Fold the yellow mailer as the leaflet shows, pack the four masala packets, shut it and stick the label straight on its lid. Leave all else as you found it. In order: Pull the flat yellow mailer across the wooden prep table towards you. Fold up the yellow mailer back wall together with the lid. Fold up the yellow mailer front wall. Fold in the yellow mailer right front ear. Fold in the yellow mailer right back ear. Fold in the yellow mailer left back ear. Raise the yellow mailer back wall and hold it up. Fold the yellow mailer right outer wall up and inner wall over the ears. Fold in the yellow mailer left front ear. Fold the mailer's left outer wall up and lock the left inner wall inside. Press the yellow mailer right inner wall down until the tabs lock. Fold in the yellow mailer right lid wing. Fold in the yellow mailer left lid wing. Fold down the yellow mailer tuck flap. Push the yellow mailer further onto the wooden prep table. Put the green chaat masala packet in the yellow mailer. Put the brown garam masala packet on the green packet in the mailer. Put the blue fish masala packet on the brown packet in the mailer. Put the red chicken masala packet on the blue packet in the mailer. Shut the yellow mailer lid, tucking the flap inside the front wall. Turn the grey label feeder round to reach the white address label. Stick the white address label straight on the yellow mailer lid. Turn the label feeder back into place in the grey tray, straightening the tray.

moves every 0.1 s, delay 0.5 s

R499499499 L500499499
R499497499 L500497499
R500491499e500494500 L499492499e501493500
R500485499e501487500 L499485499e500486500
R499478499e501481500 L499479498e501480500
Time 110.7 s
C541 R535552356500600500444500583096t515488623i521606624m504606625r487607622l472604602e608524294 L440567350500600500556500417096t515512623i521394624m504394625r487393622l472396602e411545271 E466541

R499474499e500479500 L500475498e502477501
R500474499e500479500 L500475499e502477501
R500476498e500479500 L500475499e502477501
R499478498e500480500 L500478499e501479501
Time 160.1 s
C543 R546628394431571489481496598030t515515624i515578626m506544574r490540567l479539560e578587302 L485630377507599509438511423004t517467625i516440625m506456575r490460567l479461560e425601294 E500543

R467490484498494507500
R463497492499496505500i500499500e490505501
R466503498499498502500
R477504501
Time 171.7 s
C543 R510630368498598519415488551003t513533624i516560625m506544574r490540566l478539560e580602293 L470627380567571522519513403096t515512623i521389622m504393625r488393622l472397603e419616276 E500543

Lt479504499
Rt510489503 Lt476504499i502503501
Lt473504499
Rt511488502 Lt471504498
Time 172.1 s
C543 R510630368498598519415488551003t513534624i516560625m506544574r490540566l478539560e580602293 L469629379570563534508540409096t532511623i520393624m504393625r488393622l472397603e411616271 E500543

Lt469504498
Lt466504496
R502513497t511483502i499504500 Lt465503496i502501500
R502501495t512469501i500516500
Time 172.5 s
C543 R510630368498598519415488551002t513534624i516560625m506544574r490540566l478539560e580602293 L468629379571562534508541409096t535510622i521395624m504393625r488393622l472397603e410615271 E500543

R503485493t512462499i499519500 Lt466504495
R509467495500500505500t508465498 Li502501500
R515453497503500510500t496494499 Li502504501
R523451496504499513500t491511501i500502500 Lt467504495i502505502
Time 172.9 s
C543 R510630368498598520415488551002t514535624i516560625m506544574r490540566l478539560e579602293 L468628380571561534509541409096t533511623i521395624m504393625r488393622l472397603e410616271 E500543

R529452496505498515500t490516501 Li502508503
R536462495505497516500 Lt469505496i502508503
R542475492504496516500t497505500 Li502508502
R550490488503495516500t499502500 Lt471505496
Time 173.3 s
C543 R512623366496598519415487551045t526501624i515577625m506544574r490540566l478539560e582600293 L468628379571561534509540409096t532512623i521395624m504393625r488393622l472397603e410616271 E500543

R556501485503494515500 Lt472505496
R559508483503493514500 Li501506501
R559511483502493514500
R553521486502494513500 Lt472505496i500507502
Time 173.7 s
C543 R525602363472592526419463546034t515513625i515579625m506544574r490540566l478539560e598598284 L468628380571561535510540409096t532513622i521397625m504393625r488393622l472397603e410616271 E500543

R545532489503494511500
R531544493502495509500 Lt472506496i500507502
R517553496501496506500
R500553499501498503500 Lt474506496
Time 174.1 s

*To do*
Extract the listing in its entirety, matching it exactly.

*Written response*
Fold the yellow mailer as the leaflet shows, pack the four masala packets, shut it and stick the label straight on its lid. Leave all else as you found it. In order: Pull the flat yellow mailer across the wooden prep table towards you. Fold up the yellow mailer back wall together with the lid. Fold up the yellow mailer front wall. Fold in the yellow mailer right front ear. Fold in the yellow mailer right back ear. Fold in the yellow mailer left back ear. Raise the yellow mailer back wall and hold it up. Fold the yellow mailer right outer wall up and inner wall over the ears. Fold in the yellow mailer left front ear. Fold the mailer's left outer wall up and lock the left inner wall inside. Press the yellow mailer right inner wall down until the tabs lock. Fold in the yellow mailer right lid wing. Fold in the yellow mailer left lid wing. Fold down the yellow mailer tuck flap. Push the yellow mailer further onto the wooden prep table. Put the green chaat masala packet in the yellow mailer. Put the brown garam masala packet on the green packet in the mailer. Put the blue fish masala packet on the brown packet in the mailer. Put the red chicken masala packet on the blue packet in the mailer. Shut the yellow mailer lid, tucking the flap inside the front wall. Turn the grey label feeder round to reach the white address label. Stick the white address label straight on the yellow mailer lid. Turn the label feeder back into place in the grey tray, straightening the tray.

moves every 0.1 s, delay 0.5 s

R499499499 L500499499
R499497499 L500497499
R500491499e500494500 L499492499e501493500
R500485499e501487500 L499485499e500486500
R499478499e501481500 L499479498e501480500
Time 110.7 s
C541 R535552356500600500444500583096t515488623i521606624m504606625r487607622l472604602e608524294 L440567350500600500556500417096t515512623i521394624m504394625r487393622l472396602e411545271 E466541

R499474499e500479500 L500475498e502477501
R500474499e500479500 L500475499e502477501
R500476498e500479500 L500475499e502477501
R499478498e500480500 L500478499e501479501
Time 160.1 s
C543 R546628394431571489481496598030t515515624i515578626m506544574r490540567l479539560e578587302 L485630377507599509438511423004t517467625i516440625m506456575r490460567l479461560e425601294 E500543

R467490484498494507500
R463497492499496505500i500499500e490505501
R466503498499498502500
R477504501
Time 171.7 s
C543 R510630368498598519415488551003t513533624i516560625m506544574r490540566l478539560e580602293 L470627380567571522519513403096t515512623i521389622m504393625r488393622l472397603e419616276 E500543

Lt479504499
Rt510489503 Lt476504499i502503501
Lt473504499
Rt511488502 Lt471504498
Time 172.1 s
C543 R510630368498598519415488551003t513534624i516560625m506544574r490540566l478539560e580602293 L469629379570563534508540409096t532511623i520393624m504393625r488393622l472397603e411616271 E500543

Lt469504498
Lt466504496
R502513497t511483502i499504500 Lt465503496i502501500
R502501495t512469501i500516500
Time 172.5 s
C543 R510630368498598519415488551002t513534624i516560625m506544574r490540566l478539560e580602293 L468629379571562534508541409096t535510622i521395624m504393625r488393622l472397603e410615271 E500543

R503485493t512462499i499519500 Lt466504495
R509467495500500505500t508465498 Li502501500
R515453497503500510500t496494499 Li502504501
R523451496504499513500t491511501i500502500 Lt467504495i502505502
Time 172.9 s
C543 R510630368498598520415488551002t514535624i516560625m506544574r490540566l478539560e579602293 L468628380571561534509541409096t533511623i521395624m504393625r488393622l472397603e410616271 E500543

R529452496505498515500t490516501 Li502508503
R536462495505497516500 Lt469505496i502508503
R542475492504496516500t497505500 Li502508502
R550490488503495516500t499502500 Lt471505496
Time 173.3 s
C543 R512623366496598519415487551045t526501624i515577625m506544574r490540566l478539560e582600293 L468628379571561534509540409096t532512623i521395624m504393625r488393622l472397603e410616271 E500543

R556501485503494515500 Lt472505496
R559508483503493514500 Li501506501
R559511483502493514500
R553521486502494513500 Lt472505496i500507502
Time 173.7 s
C543 R525602363472592526419463546034t515513625i515579625m506544574r490540566l478539560e598598284 L468628380571561535510540409096t532513622i521397625m504393625r488393622l472397603e410616271 E500543

R545532489503494511500
R531544493502495509500 Lt472506496i500507502
R517553496501496506500
R500553499501498503500 Lt474506496
Time 174.1 s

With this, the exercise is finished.